Sa narratrice, née de parents ukrainiens et élevée en Angleterre, se considère tout à fait intégrée. Même si elle n'a de cesse de fouiller ses origines, son histoire familiale, l'histoire de son pays.

Contradictions

Marina Lewycka

Mais quand elle voit débarquer dans la vie de son père veuf une Ukrainienne pure laine avec, qui plus est, un enfant à élever, elle a des frissons. Cette Valentina veut épouser le vieux. Pourquoi, pensez-vous?
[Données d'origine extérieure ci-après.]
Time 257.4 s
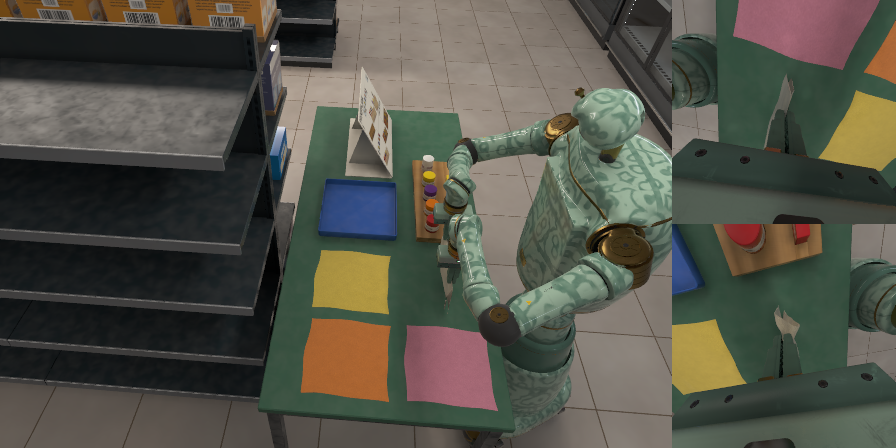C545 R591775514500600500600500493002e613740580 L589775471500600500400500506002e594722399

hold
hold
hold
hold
Allons, elle ne rêve que d'une chose, la belle à la poitrine plantureuse: consommer le plus possible, s'offrir tout ce qui lui était interdit en Ukraine... aux dépens du vieil homme, complètement fou d'elle, qui lui écrit des poèmes enflammés.
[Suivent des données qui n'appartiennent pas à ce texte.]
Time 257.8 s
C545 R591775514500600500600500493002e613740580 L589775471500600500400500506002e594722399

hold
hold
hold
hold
La narratrice confie: « Jusque-là, j'avais des idées relativement libérales en matière d'immigration. Je trouvais normal que les gens puissent vivre où ils voulaient. Mais, désormais, j'imagine des hordes de Valentina se bousculant aux douanes de Ramsgate, de Felixstowe, de Douvres, de Newhaven, se déversant des bateaux, fermes, déterminées comme des forcenés. »

L'aventure se révélera dans ce cas-ci pathétique. Le vieux, un ex-ingénieur fabriquant de tracteurs, y engouffrera toutes ses économies. Aucune porte de sortie pour lui, sinon s'accrocher à son rêve, ancien, d'écrire un livre. Le titre: Une brève histoire du tracteur en Ukraine.
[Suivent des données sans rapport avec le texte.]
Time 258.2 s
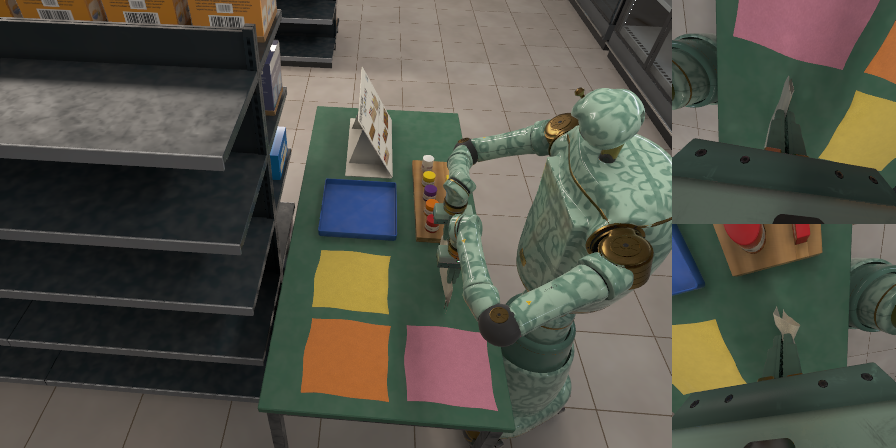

Bref, l'homme s'évade comme il peut, tandis qu'il voit sa maison, son jardin, toute sa vie se déglinguer, et qu'il devient une sorte d'otage chez lui. Même l'ex-mari de Valentina se mettra de la partie.

Le pire, c'est qu'on en rit. Plus on avance, plus ça tourne à la grosse farce. Les situations absurdes se multiplient, à la limite du vraisemblable. Pensez à une sorte de Petite vie à l'ukrainienne, dans un contexte british. Hilarant, vraiment!